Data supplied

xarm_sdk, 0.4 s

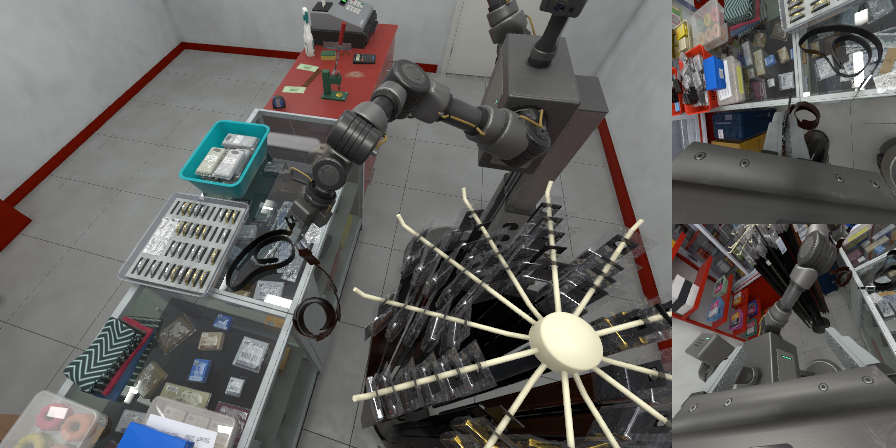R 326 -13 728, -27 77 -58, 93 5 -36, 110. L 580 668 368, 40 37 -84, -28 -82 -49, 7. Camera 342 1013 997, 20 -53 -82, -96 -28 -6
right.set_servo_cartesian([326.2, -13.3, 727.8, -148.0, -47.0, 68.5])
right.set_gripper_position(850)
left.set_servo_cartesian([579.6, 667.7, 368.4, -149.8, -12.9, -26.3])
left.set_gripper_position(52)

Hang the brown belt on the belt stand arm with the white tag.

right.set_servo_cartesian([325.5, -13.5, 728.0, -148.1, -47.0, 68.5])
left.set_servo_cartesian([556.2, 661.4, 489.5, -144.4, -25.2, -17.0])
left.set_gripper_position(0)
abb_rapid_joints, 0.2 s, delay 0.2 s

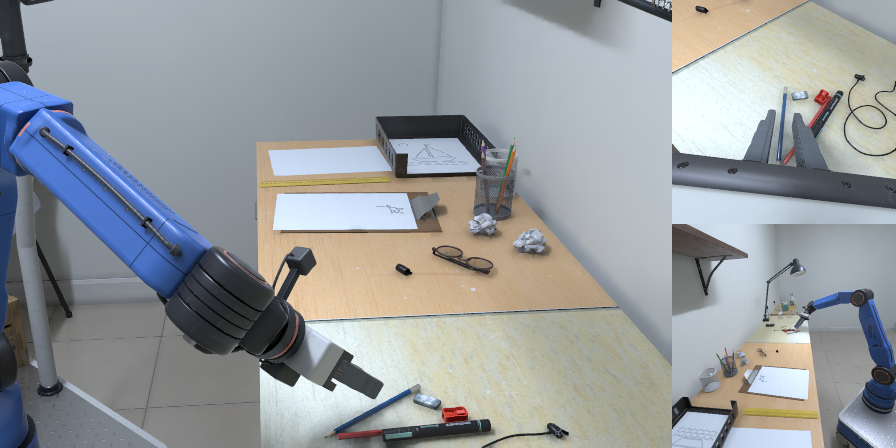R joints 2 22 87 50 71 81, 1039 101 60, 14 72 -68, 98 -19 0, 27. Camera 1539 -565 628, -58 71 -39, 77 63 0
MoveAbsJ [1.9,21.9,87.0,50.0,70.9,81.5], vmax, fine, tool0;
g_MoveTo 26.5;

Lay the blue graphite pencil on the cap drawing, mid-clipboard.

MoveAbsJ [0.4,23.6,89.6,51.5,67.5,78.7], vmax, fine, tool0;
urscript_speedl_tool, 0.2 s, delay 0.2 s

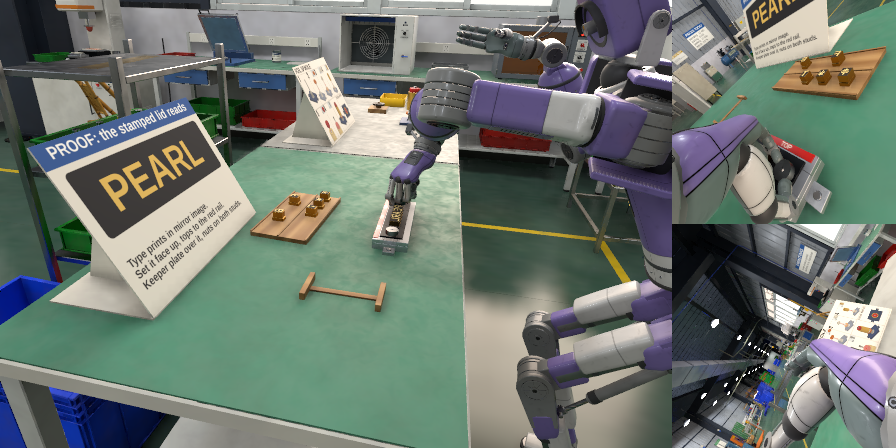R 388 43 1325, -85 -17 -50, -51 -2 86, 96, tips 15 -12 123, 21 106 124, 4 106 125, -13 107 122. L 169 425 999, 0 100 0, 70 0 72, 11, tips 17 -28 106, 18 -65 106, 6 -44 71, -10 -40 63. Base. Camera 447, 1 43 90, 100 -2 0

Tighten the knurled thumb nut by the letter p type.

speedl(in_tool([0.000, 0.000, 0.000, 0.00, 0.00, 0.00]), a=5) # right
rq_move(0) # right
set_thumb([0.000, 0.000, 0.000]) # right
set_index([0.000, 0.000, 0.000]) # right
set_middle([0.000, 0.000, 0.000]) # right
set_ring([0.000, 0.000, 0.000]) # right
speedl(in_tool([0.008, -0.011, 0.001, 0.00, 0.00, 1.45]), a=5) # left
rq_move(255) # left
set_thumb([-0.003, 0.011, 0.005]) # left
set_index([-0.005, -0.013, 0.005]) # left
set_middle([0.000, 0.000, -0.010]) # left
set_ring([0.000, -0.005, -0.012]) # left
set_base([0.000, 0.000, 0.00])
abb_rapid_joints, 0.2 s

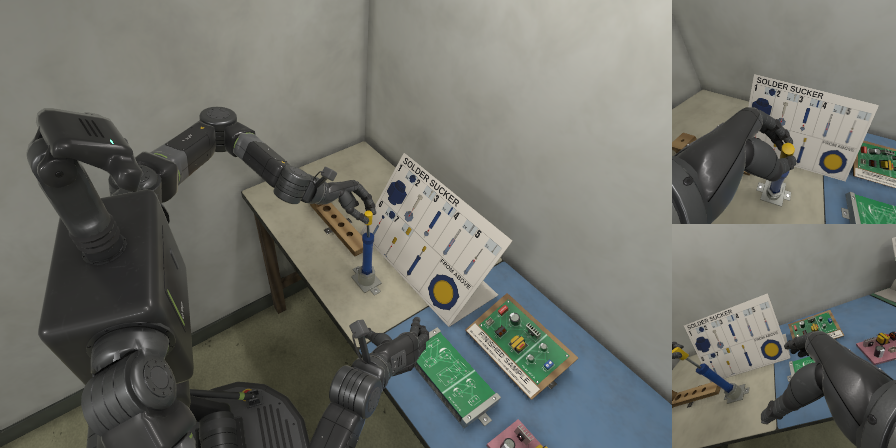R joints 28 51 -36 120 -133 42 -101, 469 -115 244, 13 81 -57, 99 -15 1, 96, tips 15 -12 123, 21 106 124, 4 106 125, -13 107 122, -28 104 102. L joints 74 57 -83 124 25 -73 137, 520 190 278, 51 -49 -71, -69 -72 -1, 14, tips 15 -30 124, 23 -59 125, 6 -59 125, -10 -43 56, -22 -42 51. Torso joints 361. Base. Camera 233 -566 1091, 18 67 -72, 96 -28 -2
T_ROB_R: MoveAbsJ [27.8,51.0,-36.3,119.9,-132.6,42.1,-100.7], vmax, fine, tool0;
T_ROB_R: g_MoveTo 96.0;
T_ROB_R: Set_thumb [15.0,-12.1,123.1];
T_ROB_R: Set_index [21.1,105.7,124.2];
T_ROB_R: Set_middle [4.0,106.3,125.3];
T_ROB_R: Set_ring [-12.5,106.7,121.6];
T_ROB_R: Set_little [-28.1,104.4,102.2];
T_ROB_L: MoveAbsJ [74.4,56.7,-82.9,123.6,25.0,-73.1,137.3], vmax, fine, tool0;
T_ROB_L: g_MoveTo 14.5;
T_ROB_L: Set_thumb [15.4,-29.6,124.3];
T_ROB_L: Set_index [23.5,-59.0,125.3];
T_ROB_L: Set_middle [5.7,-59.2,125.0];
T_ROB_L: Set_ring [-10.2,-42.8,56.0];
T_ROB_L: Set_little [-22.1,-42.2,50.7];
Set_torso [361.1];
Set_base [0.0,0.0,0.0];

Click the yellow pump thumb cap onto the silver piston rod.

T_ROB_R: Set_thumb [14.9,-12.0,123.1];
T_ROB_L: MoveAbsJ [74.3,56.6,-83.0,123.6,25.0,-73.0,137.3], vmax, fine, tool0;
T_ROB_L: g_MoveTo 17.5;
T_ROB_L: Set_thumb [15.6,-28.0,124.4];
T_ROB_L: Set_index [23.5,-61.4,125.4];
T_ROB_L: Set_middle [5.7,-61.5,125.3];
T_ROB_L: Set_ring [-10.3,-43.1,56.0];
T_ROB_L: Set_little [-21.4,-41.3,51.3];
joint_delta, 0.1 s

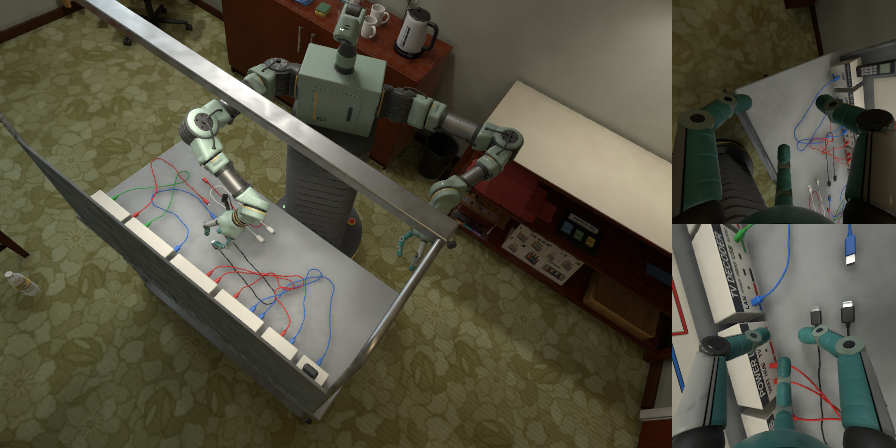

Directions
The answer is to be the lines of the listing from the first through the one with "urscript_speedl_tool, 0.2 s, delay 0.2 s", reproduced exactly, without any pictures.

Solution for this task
xarm_sdk, 0.4 s

R 326 -13 728, -27 77 -58, 93 5 -36, 110. L 580 668 368, 40 37 -84, -28 -82 -49, 7. Camera 342 1013 997, 20 -53 -82, -96 -28 -6
right.set_servo_cartesian([326.2, -13.3, 727.8, -148.0, -47.0, 68.5])
right.set_gripper_position(850)
left.set_servo_cartesian([579.6, 667.7, 368.4, -149.8, -12.9, -26.3])
left.set_gripper_position(52)

Hang the brown belt on the belt stand arm with the white tag.

right.set_servo_cartesian([325.5, -13.5, 728.0, -148.1, -47.0, 68.5])
left.set_servo_cartesian([556.2, 661.4, 489.5, -144.4, -25.2, -17.0])
left.set_gripper_position(0)
abb_rapid_joints, 0.2 s, delay 0.2 s

R joints 2 22 87 50 71 81, 1039 101 60, 14 72 -68, 98 -19 0, 27. Camera 1539 -565 628, -58 71 -39, 77 63 0
MoveAbsJ [1.9,21.9,87.0,50.0,70.9,81.5], vmax, fine, tool0;
g_MoveTo 26.5;

Lay the blue graphite pencil on the cap drawing, mid-clipboard.

MoveAbsJ [0.4,23.6,89.6,51.5,67.5,78.7], vmax, fine, tool0;
urscript_speedl_tool, 0.2 s, delay 0.2 s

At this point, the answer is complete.